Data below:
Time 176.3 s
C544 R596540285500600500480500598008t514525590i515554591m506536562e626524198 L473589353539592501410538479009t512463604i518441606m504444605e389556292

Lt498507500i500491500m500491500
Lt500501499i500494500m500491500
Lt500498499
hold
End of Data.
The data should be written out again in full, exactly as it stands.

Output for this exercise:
Time 176.3 s
C544 R596540285500600500480500598008t514525590i515554591m506536562e626524198 L473589353539592501410538479009t512463604i518441606m504444605e389556292

Lt498507500i500491500m500491500
Lt500501499i500494500m500491500
Lt500498499
hold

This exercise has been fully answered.